Citarabina
(Ara-C)
A Citarabina, também conhecida como Ara-C (arabinofuranosilcitosina), é um dos quimioterápicos mais importantes e amplamente utilizados no tratamento das leucemias, especialmente na leucemia mieloide aguda (LMA). Trata-se de um antimetabólito pertencente à classe dos análogos de nucleosídeos da pirimidina, cuja estrutura química é semelhante à da desoxicitidina, um dos componentes fundamentais do DNA. Essa semelhança estrutural é essencial para seu mecanismo de ação, pois permite que o fármaco interfira diretamente na síntese do material genético das células em divisão.
Após sua administração, a citarabina é transportada para o interior das células e sofre fosforilação por enzimas intracelulares, convertendo-se em sua forma ativa, a citarabina trifosfato (Ara-CTP). Essa forma ativa compete com os nucleotídeos naturais durante a replicação do DNA, sendo incorporada à cadeia em formação. No entanto, ao ser incorporada, impede o alongamento adequado da fita de DNA, bloqueando a ação da DNA polimerase e interrompendo a síntese do material genético. Como consequência, ocorre parada do ciclo celular, principalmente na fase S, seguida de morte celular por apoptose. Esse efeito é particularmente relevante em células leucêmicas, que apresentam alta taxa de proliferação.
Clinicamente, a citarabina é considerada a espinha dorsal dos protocolos de indução e consolidação da LMA, frequentemente associada a antraciclinas, como a daunorrubicina ou idarubicina. Em doses convencionais ou em esquemas de altas doses (high-dose Ara-C), o medicamento demonstra elevada eficácia na redução da carga tumoral e na indução de remissão completa. Também é utilizada em leucemias linfoblásticas agudas e em algumas neoplasias linfoproliferativas.

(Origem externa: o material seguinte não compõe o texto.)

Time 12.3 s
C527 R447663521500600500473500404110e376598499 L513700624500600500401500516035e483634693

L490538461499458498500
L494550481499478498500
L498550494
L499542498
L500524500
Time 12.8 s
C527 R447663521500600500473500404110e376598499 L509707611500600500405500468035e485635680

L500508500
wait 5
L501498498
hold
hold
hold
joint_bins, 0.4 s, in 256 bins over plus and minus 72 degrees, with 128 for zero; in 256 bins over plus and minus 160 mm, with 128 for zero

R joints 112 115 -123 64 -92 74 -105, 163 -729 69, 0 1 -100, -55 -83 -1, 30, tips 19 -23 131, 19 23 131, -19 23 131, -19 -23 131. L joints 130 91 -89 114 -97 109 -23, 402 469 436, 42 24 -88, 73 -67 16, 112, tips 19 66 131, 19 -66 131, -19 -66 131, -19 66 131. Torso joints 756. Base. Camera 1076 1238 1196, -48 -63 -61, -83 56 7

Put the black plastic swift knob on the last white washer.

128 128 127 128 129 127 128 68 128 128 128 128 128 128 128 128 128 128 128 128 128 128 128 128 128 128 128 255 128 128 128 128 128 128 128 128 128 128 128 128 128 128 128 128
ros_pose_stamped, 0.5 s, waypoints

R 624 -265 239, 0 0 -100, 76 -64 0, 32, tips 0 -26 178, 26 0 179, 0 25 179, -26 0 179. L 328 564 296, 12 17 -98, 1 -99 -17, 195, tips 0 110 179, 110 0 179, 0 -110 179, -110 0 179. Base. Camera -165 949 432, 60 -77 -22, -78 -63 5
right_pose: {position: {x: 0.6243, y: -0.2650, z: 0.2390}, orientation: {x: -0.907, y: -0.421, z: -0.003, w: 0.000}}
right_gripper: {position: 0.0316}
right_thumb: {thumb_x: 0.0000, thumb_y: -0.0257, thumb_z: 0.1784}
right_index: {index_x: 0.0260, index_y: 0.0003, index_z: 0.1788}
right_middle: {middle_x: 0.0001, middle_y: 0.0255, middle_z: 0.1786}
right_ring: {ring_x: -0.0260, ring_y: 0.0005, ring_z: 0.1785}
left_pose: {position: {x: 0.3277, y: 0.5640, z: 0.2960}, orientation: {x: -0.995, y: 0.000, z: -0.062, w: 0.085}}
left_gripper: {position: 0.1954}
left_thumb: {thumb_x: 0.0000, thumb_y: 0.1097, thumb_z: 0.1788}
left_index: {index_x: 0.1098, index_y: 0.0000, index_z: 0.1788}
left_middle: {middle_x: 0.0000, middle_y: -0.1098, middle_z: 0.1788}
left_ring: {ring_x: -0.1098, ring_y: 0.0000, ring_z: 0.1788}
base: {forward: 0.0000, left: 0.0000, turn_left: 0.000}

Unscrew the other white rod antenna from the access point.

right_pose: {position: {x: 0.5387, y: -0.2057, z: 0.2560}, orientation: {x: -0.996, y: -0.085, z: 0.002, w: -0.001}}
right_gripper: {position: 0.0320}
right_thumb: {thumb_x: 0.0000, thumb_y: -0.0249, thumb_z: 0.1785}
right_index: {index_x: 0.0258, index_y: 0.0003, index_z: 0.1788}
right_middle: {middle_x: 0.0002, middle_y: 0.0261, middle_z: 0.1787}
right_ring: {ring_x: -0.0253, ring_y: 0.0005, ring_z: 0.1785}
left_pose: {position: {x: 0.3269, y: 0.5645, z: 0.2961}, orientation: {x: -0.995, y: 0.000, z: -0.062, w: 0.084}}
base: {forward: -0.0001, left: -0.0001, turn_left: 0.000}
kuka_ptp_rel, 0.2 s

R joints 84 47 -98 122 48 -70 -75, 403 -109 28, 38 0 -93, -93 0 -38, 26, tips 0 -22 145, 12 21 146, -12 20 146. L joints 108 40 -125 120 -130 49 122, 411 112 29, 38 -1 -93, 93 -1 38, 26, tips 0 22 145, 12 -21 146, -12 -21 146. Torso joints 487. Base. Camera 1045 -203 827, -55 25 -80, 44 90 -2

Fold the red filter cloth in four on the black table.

Por se tratar de um agente citotóxico não seletivo, seus efeitos adversos estão relacionados à toxicidade sobre células normais de rápida renovação. Entre os principais efeitos colaterais destacam-se mielossupressão intensa (neutropenia, anemia e trombocitopenia), náuseas, mucosite, alopecia e risco aumentado de infecções. Em altas doses, pode ocorrer toxicidade neurológica, manifestando-se por ataxia e alterações cognitivas, além de toxicidade ocular, exigindo monitoramento rigoroso e medidas preventivas.
Apesar do desenvolvimento de terapias-alvo e imunoterapias mais recentes, a citarabina permanece como pilar fundamental no tratamento das leucemias agudas. Sua eficácia consolidada ao longo de décadas reforça a importância da quimioterapia clássica na oncologia hematológica, especialmente quando integrada a abordagens modernas, compondo estratégias terapêuticas cada vez mais eficazes e baseadas em evidências científicas.